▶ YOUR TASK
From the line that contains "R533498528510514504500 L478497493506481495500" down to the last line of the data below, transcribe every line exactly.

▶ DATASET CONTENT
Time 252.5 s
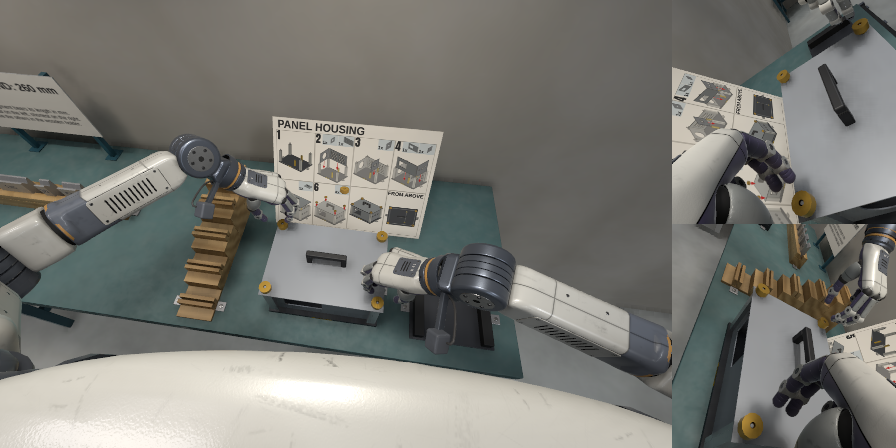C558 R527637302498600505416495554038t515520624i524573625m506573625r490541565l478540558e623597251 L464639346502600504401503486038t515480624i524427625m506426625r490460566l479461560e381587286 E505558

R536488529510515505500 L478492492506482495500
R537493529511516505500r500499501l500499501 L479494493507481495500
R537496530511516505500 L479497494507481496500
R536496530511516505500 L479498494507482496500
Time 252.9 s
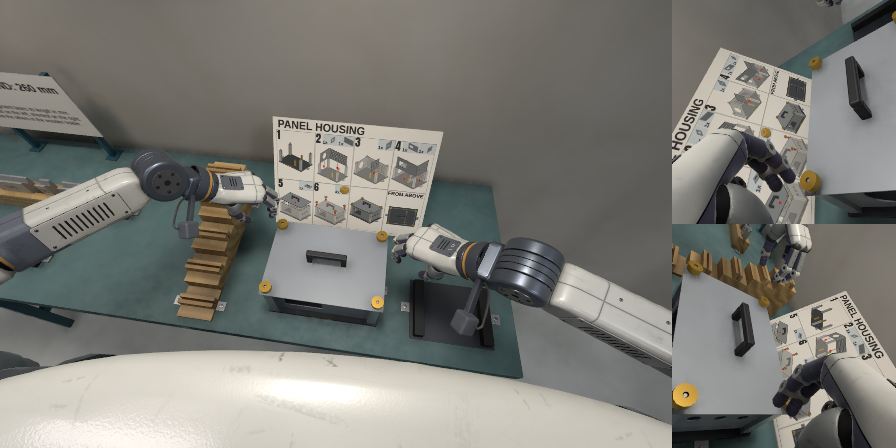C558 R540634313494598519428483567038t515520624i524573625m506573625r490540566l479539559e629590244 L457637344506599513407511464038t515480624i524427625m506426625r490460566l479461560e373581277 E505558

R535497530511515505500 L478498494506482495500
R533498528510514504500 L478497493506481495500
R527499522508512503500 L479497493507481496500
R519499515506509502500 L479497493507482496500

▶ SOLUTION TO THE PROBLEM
R533498528510514504500 L478497493506481495500
R527499522508512503500 L479497493507481496500
R519499515506509502500 L479497493507482496500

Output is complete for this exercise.